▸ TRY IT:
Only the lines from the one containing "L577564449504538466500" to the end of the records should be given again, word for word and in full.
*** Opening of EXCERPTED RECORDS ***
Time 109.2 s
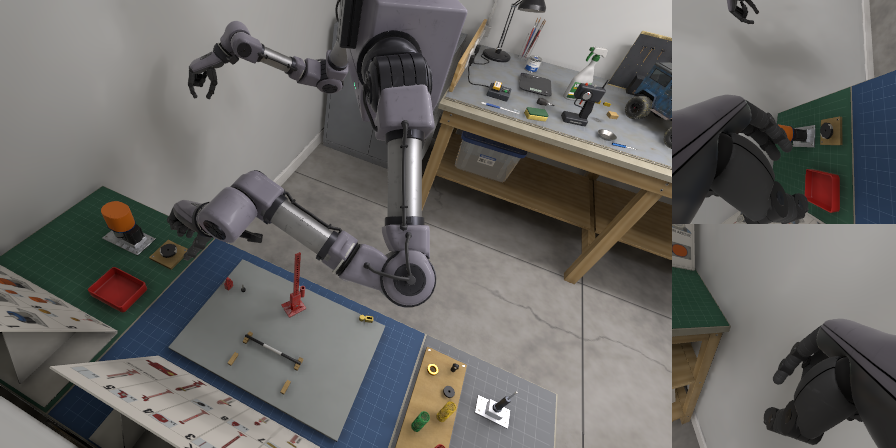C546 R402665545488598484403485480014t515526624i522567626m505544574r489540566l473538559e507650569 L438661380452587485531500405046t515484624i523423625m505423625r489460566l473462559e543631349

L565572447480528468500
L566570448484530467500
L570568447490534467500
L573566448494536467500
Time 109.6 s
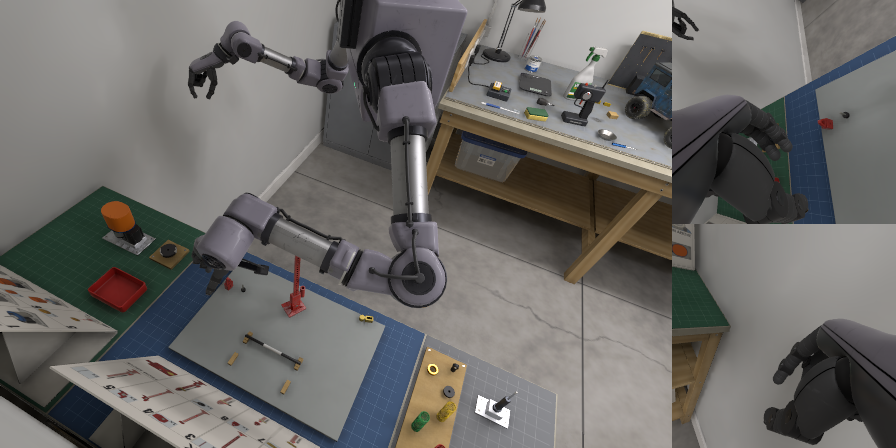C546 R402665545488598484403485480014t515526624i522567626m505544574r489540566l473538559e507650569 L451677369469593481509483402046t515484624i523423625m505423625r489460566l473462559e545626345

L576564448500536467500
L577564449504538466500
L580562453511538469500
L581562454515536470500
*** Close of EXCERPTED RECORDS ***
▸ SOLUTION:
L577564449504538466500
L580562453511538469500
L581562454515536470500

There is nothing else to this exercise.